You might be conflating *mut *const u8 with *const u8 on the Lua side. For example, you're passing bf to greet_from_rust, but you're passing the same bf to ffi.string. The former should be a pointer to a string (so a *mut *const u8) whereas I'd expect the latter to just be the string itself (so a *const u8).

1 Like

Yes, that is what I am trying to do. I am not at all familiar with C syntax, I thought that char* new_message was doing declaring a pointer and that *new_message = new_string.as_ptr(); was changing the value of that pointer to point at new_string, also updating the value of bf in lua. Clearly, that's not happening, so how can I make it so?

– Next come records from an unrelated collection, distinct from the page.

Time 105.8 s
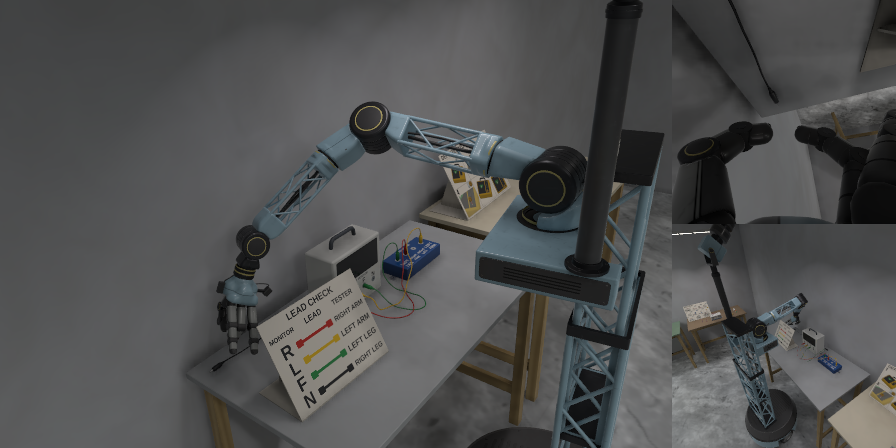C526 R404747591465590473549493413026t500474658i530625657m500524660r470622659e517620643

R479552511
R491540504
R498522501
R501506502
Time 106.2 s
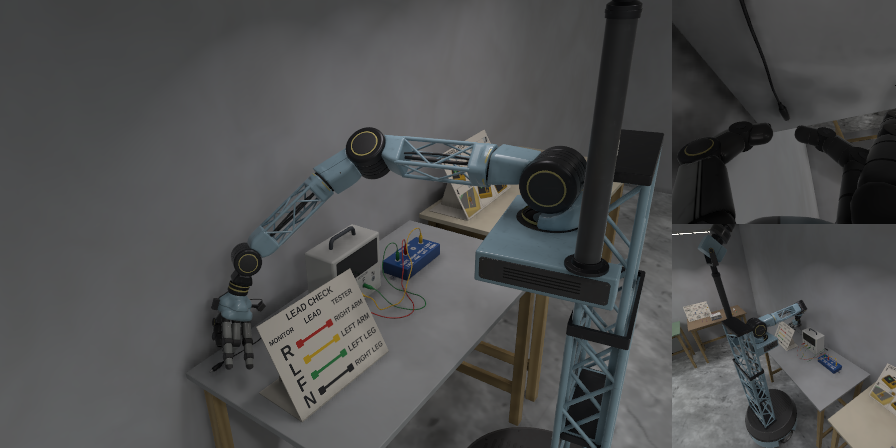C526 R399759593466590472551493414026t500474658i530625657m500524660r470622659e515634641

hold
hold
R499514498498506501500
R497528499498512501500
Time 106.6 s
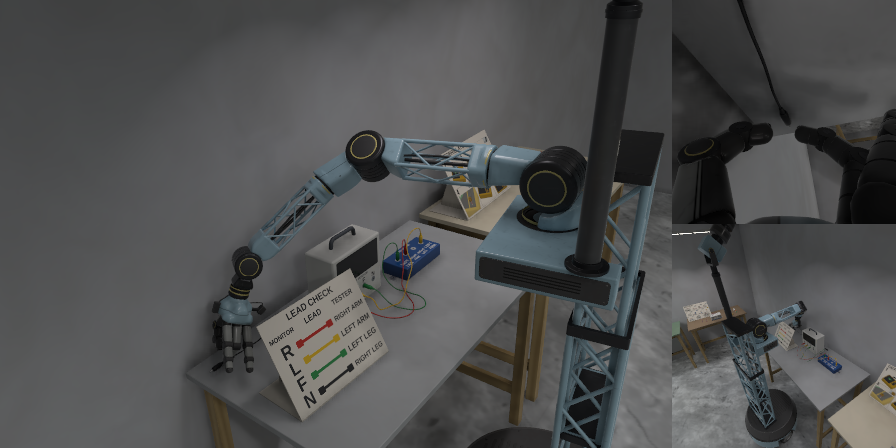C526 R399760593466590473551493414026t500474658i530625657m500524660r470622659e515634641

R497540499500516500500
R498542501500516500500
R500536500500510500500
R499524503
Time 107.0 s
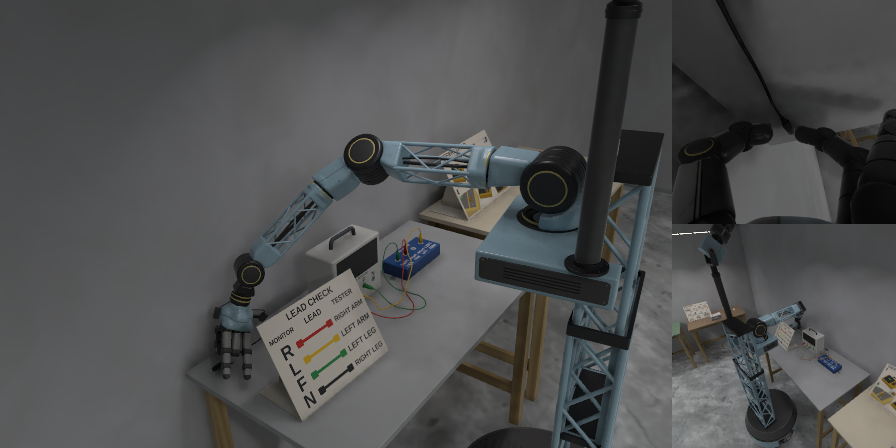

I've experimented with other approaches, but passing a buffer back to lua is still my ideal solution. Unfortunately, I'm quite stuck, so any help here would really help me out. I'd love to get this working and integrate rust into my app.

The Rust and Lua function signatures do not match:

  1. On the Rust side, new_message is a double indirection (pointer to pointer to char), on the lua side it's just a single indrection (pointer to char). To me, the Rust side looks correct.
  2. On the Rust side new_message_length is also a double indirection (pointer to pointer to size_t) on the lua side again only a single indirection (pointer to size_t). In this case, the lua side seems correct.

For strings I usually use a different kind of interface though (at least for FFI):

  • Allocate on the lua side
  • Pass the buffer to the rust function
  • Rust function writes into the buffer and returns the length written

To find out the required buffer size, first call the function with NULL as buffer parameter, the function then returns the required buffer size.

That way the ownership of the allocated memory is always on the right side of the FFI boundary, you don't have to mem::forget and you don't have to remember where to free the memory.

That kind of interface is a very interesting direction. The only down-side is that there is one more FFI back&forth to obtain the length before passing the then allocated buffer.
Anyways, I'd like to try it out and benchmark it. Am I correct in understanding that we need to copy the contents of the already allocated String new_string into the output buffer *mut u8 new_message? My naive implementation is below - can it be improved?

pub extern fn greet_from_rust(message: *const u8, message_len: size_t, new_message: *mut u8, new_message_len: *mut size_t) {
  assert!(!message.is_null());
  assert!(!new_message.is_null());
  assert!(!new_message_len.is_null());
  let message_slice = unsafe { slice::from_raw_parts(message, message_len as usize) };
  let new_message_slice = unsafe { slice::from_raw_parts_mut(new_message, 10 as usize) };
  let new_message_len_slice = unsafe { slice::from_raw_parts_mut(new_message_len, 1 as usize) };

  let mut new_string: String = "hey, ".to_owned();
  let message = str::from_utf8(message_slice).unwrap();
  new_string.push_str(message);

  let new_string_length = new_string.len();
  new_message_len_slice[0] = new_string_length;

  let new_string_bytes = new_string.into_bytes();
  for i in 0..new_string_length {
    new_message_slice[i] = new_string_bytes[i];
  }
}

There's no need to allocate at all inside the function:

...
let prefix = "hey, ";
new_message_slice[..prefix.len()].clone_from_slice(prefix);
new_message_slice[prefix.len()..prefix.len() + message_slice.len()].clone_from_slice(message_slice);

(Disclaimer: written without compiler aid and untested...)

EDIT: it's clone_from_slice, not copy_from_slice

1 Like

Perfect, it's all working now. Thanks!